What is a hospice
A hospice is a healthcare facility dedicated to the care of people affected by incurable diseases in advanced or terminal stages who require palliative care. It falls within the Essential Levels of Care guaranteed by the National Health System. Admission may occur through hospital wards, socio-health institutions, or directly from the patient’s home.
It is not exclusively a setting for oncology patients: the hospice also welcomes people with degenerative neurological diseases, pulmonary or renal conditions, and advanced heart failure.
Who I meet in the rooms
The patients admitted frequently present conditions of oncological terminality, accompanied by physical and psychological complexity. On the physical level one may encounter catheterization, asthenia, aphasia, oxygen therapy, pressure sores, and debilitating chronic pain. On the emotional level: fear, anger, depression, disorientation.
Although elderly patients are the majority, it is not uncommon to meet young men and women with equally young families, including parents of small children. It is crucial to offer support that, if welcomed, involves the entire family unit.
The hospice patient is a person living in a condition of profound suffering. Age, origin, or faith make no difference: what unites these individuals is the need for accompaniment through an extremely delicate phase of their lives. Terminal illness inevitably leads to dependence on others, with a loss of autonomy, self-image, and dignity that generates feelings of anger, depression, or fear.

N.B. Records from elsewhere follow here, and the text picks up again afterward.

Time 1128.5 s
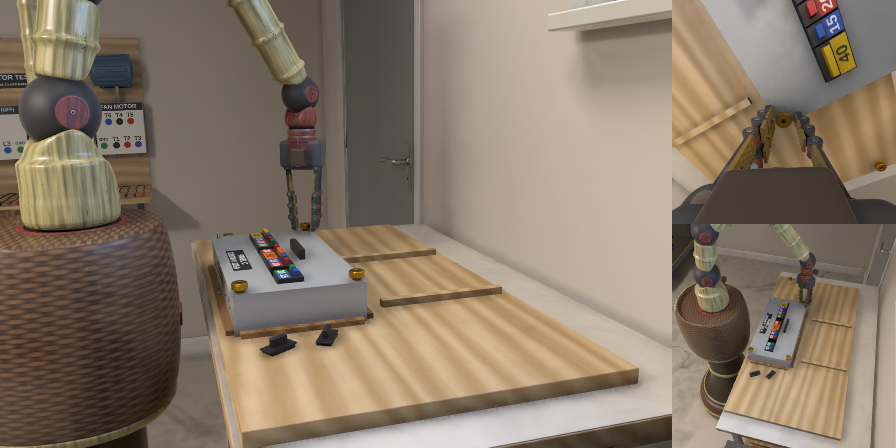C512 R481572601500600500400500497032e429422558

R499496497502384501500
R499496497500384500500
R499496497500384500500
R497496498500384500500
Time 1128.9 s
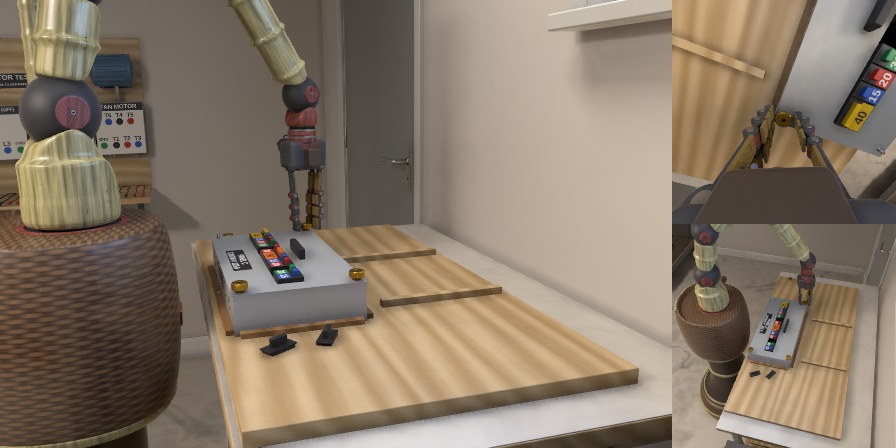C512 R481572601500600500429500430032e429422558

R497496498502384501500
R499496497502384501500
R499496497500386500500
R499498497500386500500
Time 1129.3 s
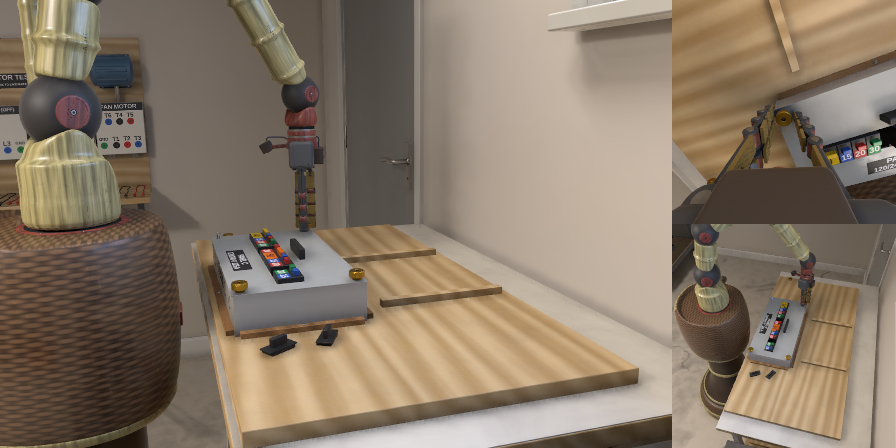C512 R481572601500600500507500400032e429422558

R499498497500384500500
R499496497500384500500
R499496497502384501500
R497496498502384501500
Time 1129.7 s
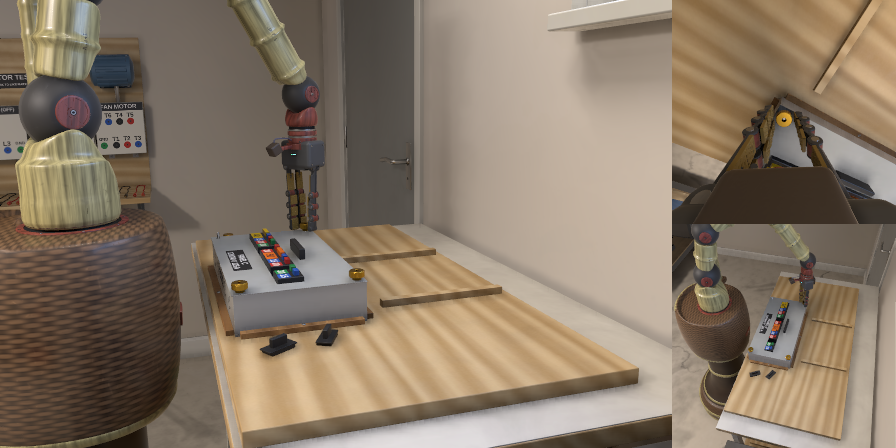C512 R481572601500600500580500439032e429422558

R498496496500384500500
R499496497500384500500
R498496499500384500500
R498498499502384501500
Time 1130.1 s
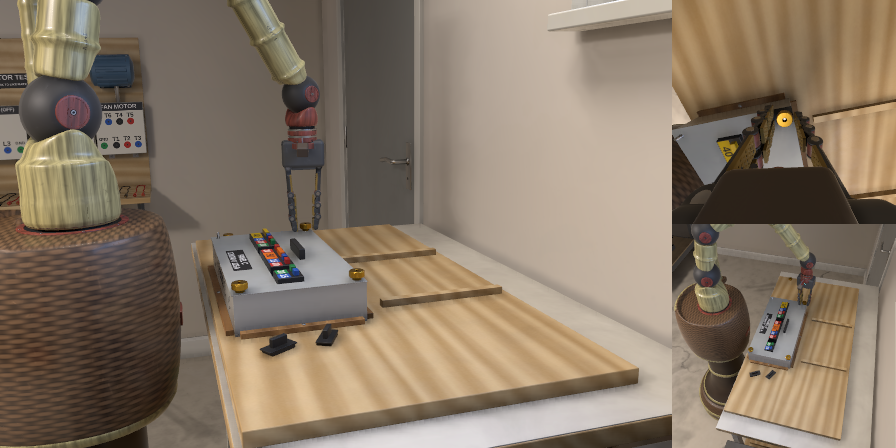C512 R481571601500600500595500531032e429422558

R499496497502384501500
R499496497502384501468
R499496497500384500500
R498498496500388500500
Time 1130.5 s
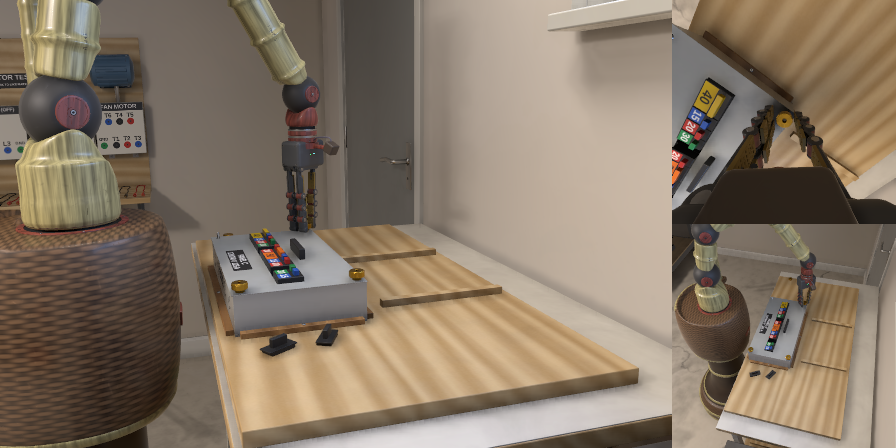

Art therapy in hospice: how it works
The objective is simple and profound: to offer a moment of relief, a space for expression and interaction, with respect and gentleness. The approach follows several fundamental principles:
- Introduction: I clearly explain the activity and its benefits, leaving the patient free to choose whether to participate
- Setting preparation: I ensure a protected, well-lit environment, with a comfortable posture and carefully arranged materials — paper, soft and easily washable media such as oil pastels, tempera, watercolors, charcoal. The patient’s strength is often diminished: effort and frustration must be avoided
- Adaptation: I act as a “third hand” when necessary, reducing fatigue and preventing frustration
The preparation takes extended time and the execution is often very brief. Patients tire easily. Some prefer to look at the iconographic material I bring — serene landscapes, bucolic scenes, portraits — and through those images they contact memories, reawaken recollections. Great care must be taken to contain emotions and to avoid proposing subjects linked to suffering or death.
During sessions I listen to the patients’ stories, welcoming memories and emotions without forcing them. Some prefer to talk rather than create; others find comfort in serene images. At the close, a gentle farewell and the promise to return reinforce the sense of relationship and reciprocity.
The caregiver: a key figure
The caregiver is often a close family member — a spouse, a child, a parent — but may also be a friend, a legal guardian, or a care assistant. This figure, too, lives through an experience of profound suffering, exposed to the emotional and physical toll of proximity to their loved one.
Interaction with the patient can be complex: patients may exhibit unexpected behaviors, and the relationship can grow heavy under the weight of illness. Frustration, a sense of helplessness, and grief over the impending loss make the journey particularly arduous.
For the caregiver, art therapy becomes a protected space to express their experience, process emotions, and rediscover a sense of connection. Activities may be individual or directed at the family unit, in a welcoming and reassuring setting, away from the clinical austerity of the hospital rooms. Materials range from writing to creative manipulation, with the aim of offering expressive tools that help give voice to what is difficult to communicate in words.